Solving for the integrating factor in a Linear Equation with Variable Coefficients So I am studying Diff Eq and I'm looking through the following example.
Solve the following equation:
$(dy/dt)+2y=3 \rightarrow μ(t)*(dy/dt)+2*μ(t)*y=3*μ(t) \rightarrow (dμ(t)/dt)=2*μ(t) \rightarrow (dμ(t)/dt)/μ(t)=2 \rightarrow 
(d/dt)\ln|μ(t)|=2 \rightarrow \ln|μ(t)|=2*t+C \rightarrow μ(t)=c*e^{2*t} \rightarrow μ(t)=e^{2*t}$
So I have two questions regarding this solved problem. It appears that the absolute value sign is just tossed out of the problem without saying that as a result $c \ge 0$, is this not correct and if not why?
Secondly and more importantly, I was confused by the assumption that $c=1$. Why should it be $1$ and would the answer differ if another number were selected is it just an arbitrary selection that doesn't influence the end result and just cancels out anyways?
 A: Method 1: Calculus
We have: $y' + 2y = 3$.
Lets use calculus to solve this and see why these statements are okay.
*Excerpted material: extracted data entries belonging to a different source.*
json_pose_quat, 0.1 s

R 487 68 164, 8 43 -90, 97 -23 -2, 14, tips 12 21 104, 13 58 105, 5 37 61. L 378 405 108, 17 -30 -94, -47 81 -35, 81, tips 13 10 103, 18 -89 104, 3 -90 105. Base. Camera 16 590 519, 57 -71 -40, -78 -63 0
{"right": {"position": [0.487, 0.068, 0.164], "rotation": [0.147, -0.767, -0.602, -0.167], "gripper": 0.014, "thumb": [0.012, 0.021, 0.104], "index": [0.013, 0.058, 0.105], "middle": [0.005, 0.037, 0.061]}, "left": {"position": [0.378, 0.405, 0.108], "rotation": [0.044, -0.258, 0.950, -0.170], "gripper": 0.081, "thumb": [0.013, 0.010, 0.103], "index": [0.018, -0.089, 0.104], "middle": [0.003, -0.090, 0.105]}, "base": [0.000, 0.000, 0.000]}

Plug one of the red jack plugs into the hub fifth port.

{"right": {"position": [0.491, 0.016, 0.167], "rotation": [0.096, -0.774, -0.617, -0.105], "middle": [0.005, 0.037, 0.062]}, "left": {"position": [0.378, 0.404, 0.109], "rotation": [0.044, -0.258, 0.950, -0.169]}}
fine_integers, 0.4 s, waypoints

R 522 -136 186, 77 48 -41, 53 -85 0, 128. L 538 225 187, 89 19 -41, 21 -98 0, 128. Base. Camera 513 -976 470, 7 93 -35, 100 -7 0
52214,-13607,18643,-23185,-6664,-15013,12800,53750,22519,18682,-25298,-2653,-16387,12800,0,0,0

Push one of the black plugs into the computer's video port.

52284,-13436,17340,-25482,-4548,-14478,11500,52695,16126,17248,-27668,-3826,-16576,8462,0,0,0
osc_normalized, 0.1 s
We have:
$$\displaystyle \frac{\dfrac{dy}{dt}}{y - \dfrac{3}{2}} = -2$$
Integrating both sides yields:
$$\displaystyle \int \frac{dy}{\left(y - \dfrac{3}{2}\right)} = -2 \int dt$$
We get: $\ln\left|y - \dfrac{3}{2}\right| = -2t + c$.
Lets take the exponential of both sides, we get:
$$\left|y - \dfrac{3}{2}\right| = e^{-2t + c} = e^{c}e^{-2t} = c e^{-2t}$$
Do you see what happened to the constant now? 
Now, lets use the definition of absolute value and see why it does not matter.
For $y \ge \dfrac{3}{2}$, we have:
$$\left(y - \dfrac{3}{2}\right) = c e^{-2t} \rightarrow y = c e^{-2t} +\dfrac{3}{2}$$
For $y \lt \dfrac{3}{2}$, we have:
$$-\left(y - \dfrac{3}{2}\right) = c e^{-2t} \rightarrow y = -c e^{-2t} + \dfrac{3}{2}$$
However, we know that $c$ is an arbitrary constant, so we can rewrite this as:
$$y = c e^{-2t} + \dfrac{3}{2}$$
We could also leave it as $-c$ if we choose, but it is dangerous to keep those pesky negatives around.
Note: look at this graph of $\left|y - \dfrac{3}{2}\right|$:

Now, can you use this approach and see why it is identical to the integrating factor (it is exactly the same reasoning)?
For your second question:
You could make $c$ be anything you want. Let it be $y = ke^{-2t} + \dfrac{3}{2}$. Take the derivative and substitute back into ODE and see if you get $3 = 3$ (you do). If they gave you initial conditions, then it would be a specific value, so the authors are being a little sloppy. They should have said something like $y(0) = \dfrac{5}{2}$, which would lead to $c = 1$.
Lets work this statement:
$y = ke^{-2t} + \dfrac{3}{2}$
$y' = -2 k e^{-2t}$
Substituting back into the original DEQ, yields:
$y' + 2y = -2 k e^{-2t} + 2(ke^{-2t} + \dfrac{3}{2}) = 3$, and $3 = 3$.
What if we let $c = 1$, we have:
$y' + 2y = -2 e^{-2t} + 2(e^{-2t} + \dfrac{3}{2}) = 3$, and $3 = 3$.
So, you see that we can let $c$ be anything, unless given an IC.
Method 2: Integrating Factor
Here is a step-by-step solution using integrating factor.


*

*$y' + 2 y = 3$

*$\mu y' + 2 \mu y = 3 \mu$

*$\dfrac{d}{dt}(\mu y) = uy' + u' y$

*Choose $\mu$ so that $\mu' = 2 \mu \rightarrow \mu = e^{2t}$

*We have: $y'+2y = 3$, so:

*$e^{2t}y' + 2e^{2t}y = 3e^{2t}$

*$\dfrac{d}{dt}(e^{2t}y) = 3 e^{2t}$

*$e^{2t} y = \dfrac{3}{2}e^{2t} + c$, thus

*$y(t) = \dfrac{3}{2} + c e^{-2t} = c e^{-2t}+ \dfrac{3}{2}$